UK inquest determines Jewish student did not commit suicide in ’03 in Germany

His family believes he was murdered because he was an open Jew.

JEREMIAH DUGGAN (photo credit: Wikimedia Commons)
JEREMIAH DUGGAN
(photo credit: Wikimedia Commons)
LONDON – After 12 years of fighting to find the truth about her son Jeremiah’s mysterious death, Erica Duggan has vowed to continue her struggle to discover the circumstances surrounding what she believes was the 22-year-old’s murder while attending a conference in Germany. A London inquest decided Friday that contrary to a previous ruling from the German authorities, Duggan did not commit suicide.
Jeremiah Duggan had attended a conference of the LaRouche German right-wing organization, just before being hit by two cars on a motorway in 2003. While studying English Literature at the Sorbonne in Paris, he had become increasingly concerned about the escalating conflict in Iraq and he had believed he was attending a youth anti-war gathering in Wiesbaden, in Germany’s Hesse state.
The court heard, however, that a left-wing message was used to lure him into the right-wing German cult meeting.
He had no hesitation identifying himself as a Jew, and his family remains convinced that this was probably connected with his subsequent death.
German police, who found his body on March 27, 2003, on the highway near the city where he had been hit by two cars, initially claimed he had “committed suicide by means of a traffic accident.”
However, dissatisfied with the German verdict, his north London family started an extensive campaign to have the initial decision overturned, with the British High Court agreeing in 2010 to allow a British coroners court to take its own evidence, culminating in Friday’s finding.
North London Coroner Andrew Walker said the student’s having told conference organizers he was Jewish “may have had a bearing on his death.” According to the inquest’s conclusions, the combination of the factors may have put Duggan “at risk from members of the [LaRouche] organization and caused him to be distressed.”
Walker dismissed theories that Duggan’s death had been “set up” with driver testimony suggesting that the student had run in front of the traffic.

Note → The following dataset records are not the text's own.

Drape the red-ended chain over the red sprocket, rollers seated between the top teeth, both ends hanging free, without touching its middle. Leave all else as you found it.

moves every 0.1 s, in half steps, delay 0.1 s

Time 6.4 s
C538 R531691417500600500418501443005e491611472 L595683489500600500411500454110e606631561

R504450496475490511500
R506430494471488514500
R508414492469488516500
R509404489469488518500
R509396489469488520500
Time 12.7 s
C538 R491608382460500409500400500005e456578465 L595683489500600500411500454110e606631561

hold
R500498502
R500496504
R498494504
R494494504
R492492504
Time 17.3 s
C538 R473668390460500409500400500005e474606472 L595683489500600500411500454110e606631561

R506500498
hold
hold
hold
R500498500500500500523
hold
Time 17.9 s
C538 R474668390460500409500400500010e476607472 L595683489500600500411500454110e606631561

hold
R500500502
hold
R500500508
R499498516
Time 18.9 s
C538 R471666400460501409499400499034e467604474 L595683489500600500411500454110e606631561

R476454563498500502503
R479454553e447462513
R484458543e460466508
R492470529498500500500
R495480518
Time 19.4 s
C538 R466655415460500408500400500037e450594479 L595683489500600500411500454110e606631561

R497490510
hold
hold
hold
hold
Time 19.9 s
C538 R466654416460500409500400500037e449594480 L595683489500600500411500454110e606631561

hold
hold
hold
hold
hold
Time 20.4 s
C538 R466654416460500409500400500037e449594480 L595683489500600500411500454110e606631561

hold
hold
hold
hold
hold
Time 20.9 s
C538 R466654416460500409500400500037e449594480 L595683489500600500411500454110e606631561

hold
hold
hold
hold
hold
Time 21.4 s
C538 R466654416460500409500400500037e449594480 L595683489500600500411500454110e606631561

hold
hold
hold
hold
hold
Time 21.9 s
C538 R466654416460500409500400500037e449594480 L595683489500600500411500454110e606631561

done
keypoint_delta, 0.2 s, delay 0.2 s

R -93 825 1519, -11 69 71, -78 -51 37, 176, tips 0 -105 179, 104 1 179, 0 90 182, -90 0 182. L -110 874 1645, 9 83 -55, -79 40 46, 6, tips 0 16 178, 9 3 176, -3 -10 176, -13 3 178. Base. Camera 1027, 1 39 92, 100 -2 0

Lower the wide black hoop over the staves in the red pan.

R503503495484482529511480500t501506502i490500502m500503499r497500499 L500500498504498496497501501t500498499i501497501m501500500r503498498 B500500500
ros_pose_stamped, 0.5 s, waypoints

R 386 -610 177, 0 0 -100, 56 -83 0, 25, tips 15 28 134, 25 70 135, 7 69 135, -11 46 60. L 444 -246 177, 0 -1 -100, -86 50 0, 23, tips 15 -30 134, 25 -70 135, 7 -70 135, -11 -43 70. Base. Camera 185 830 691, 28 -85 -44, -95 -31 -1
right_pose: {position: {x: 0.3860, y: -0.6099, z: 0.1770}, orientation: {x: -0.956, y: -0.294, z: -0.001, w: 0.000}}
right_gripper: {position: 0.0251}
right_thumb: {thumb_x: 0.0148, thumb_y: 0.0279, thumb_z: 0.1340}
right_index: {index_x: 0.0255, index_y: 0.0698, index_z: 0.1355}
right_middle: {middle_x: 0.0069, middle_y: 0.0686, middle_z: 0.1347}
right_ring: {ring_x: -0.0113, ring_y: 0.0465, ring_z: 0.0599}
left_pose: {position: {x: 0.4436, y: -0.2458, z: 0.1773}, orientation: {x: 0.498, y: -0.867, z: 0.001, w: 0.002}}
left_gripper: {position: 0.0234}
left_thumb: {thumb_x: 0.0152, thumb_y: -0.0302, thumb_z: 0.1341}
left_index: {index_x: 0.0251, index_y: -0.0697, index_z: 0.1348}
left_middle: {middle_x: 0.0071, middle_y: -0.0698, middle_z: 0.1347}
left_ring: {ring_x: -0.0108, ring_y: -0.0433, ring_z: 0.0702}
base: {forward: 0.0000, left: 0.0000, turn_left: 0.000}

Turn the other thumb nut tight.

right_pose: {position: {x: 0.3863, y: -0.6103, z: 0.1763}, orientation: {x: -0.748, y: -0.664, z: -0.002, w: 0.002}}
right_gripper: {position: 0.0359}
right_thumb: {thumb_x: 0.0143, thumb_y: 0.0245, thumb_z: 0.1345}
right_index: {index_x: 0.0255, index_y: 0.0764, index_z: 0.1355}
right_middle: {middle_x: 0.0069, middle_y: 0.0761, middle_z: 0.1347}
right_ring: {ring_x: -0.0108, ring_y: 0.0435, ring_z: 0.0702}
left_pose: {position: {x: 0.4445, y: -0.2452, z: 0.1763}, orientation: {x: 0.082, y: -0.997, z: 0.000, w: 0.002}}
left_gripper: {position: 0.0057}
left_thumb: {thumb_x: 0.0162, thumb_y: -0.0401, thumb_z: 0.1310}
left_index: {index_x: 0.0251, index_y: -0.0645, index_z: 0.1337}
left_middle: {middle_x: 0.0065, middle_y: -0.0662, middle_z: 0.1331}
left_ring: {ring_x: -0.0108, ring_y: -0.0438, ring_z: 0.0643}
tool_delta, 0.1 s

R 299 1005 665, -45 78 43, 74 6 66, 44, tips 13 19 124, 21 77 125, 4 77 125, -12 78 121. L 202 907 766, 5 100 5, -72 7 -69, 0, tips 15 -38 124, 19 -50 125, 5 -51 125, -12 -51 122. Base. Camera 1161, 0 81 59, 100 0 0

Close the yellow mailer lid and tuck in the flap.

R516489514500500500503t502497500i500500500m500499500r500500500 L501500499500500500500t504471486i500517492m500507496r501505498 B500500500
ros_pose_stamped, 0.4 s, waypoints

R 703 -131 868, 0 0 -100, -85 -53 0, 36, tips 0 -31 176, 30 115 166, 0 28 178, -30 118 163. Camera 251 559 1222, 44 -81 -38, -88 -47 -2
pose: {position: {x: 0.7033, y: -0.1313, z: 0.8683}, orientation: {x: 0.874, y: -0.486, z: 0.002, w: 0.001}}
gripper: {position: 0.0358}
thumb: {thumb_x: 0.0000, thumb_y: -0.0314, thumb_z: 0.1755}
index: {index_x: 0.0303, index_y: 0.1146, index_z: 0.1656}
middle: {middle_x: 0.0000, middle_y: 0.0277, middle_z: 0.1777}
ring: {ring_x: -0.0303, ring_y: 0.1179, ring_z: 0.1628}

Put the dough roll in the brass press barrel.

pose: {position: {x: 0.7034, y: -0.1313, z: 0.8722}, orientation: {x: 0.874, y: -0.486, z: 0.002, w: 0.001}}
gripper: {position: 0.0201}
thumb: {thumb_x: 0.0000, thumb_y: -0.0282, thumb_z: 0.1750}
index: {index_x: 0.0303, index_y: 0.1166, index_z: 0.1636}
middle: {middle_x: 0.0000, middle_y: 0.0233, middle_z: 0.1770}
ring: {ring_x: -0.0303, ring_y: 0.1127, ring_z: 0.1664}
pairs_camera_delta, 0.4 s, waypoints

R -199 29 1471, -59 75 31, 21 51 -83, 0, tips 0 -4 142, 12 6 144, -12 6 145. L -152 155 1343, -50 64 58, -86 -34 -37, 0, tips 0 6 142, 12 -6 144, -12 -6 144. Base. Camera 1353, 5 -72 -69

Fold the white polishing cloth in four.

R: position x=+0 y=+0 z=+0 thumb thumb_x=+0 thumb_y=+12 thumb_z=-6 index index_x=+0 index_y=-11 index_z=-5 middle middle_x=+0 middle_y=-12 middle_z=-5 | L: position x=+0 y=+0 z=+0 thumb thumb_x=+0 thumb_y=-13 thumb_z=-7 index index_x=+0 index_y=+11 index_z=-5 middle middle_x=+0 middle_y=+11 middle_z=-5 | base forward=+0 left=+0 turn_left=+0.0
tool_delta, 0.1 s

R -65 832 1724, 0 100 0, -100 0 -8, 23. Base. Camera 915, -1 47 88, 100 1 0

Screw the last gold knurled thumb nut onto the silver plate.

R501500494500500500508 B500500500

There were, he added “a number of unexplained injuries” suggesting that there may have been an altercation at some stage before his death As the verdict was read out, Mrs. Duggan shouted, “Justice...
We want justice.”
In a statement issued after the verdict, the family said that pressure should now be put on the German authorities to “ensure this powerful and dramatic narrative verdict leads to a deeper investigation in the country where Jeremiah was killed, including the role played of the organization.”
The family added that it hoped his legacy would be that “the strong message that such extremist organizations exist which target university students for recruitment has been heard so that the dangers they pose can be avoided.”